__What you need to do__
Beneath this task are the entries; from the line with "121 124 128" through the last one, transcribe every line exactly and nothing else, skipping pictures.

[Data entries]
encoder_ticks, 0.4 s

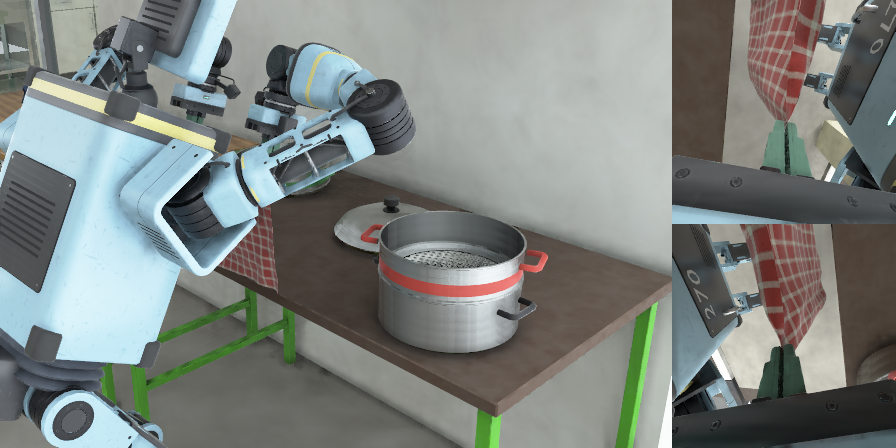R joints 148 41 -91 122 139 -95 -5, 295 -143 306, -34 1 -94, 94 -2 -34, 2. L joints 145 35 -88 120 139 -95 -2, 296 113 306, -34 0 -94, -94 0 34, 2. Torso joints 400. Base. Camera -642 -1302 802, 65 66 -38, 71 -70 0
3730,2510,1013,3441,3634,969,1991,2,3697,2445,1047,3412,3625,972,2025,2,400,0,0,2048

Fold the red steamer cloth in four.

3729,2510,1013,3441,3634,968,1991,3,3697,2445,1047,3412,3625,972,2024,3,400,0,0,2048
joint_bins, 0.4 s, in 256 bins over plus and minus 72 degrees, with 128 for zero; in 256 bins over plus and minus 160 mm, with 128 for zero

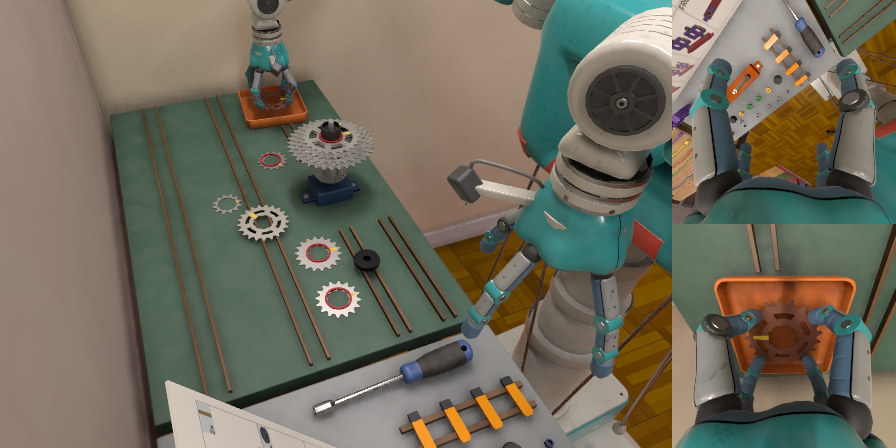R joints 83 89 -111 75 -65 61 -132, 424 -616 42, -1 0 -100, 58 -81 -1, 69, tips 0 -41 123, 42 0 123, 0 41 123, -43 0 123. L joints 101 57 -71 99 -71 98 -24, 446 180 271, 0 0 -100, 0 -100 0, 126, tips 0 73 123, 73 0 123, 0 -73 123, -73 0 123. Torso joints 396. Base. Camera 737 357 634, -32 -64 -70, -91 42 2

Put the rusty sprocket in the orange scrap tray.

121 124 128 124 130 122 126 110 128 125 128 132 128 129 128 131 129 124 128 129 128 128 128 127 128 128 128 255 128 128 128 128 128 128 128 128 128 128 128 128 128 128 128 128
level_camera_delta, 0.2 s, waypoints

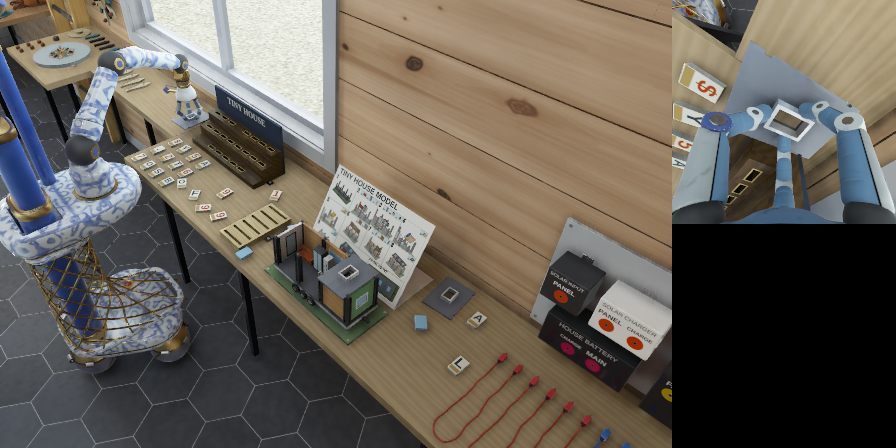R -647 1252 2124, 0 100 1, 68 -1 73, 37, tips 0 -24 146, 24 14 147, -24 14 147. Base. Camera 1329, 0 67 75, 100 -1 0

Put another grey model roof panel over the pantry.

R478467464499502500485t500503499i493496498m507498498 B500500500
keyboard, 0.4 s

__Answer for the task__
121 124 128 124 130 122 126 110 128 125 128 132 128 129 128 131 129 124 128 129 128 128 128 127 128 128 128 255 128 128 128 128 128 128 128 128 128 128 128 128 128 128 128 128
level_camera_delta, 0.2 s, waypoints

R -647 1252 2124, 0 100 1, 68 -1 73, 37, tips 0 -24 146, 24 14 147, -24 14 147. Base. Camera 1329, 0 67 75, 100 -1 0

Put another grey model roof panel over the pantry.

R478467464499502500485t500503499i493496498m507498498 B500500500
keyboard, 0.4 s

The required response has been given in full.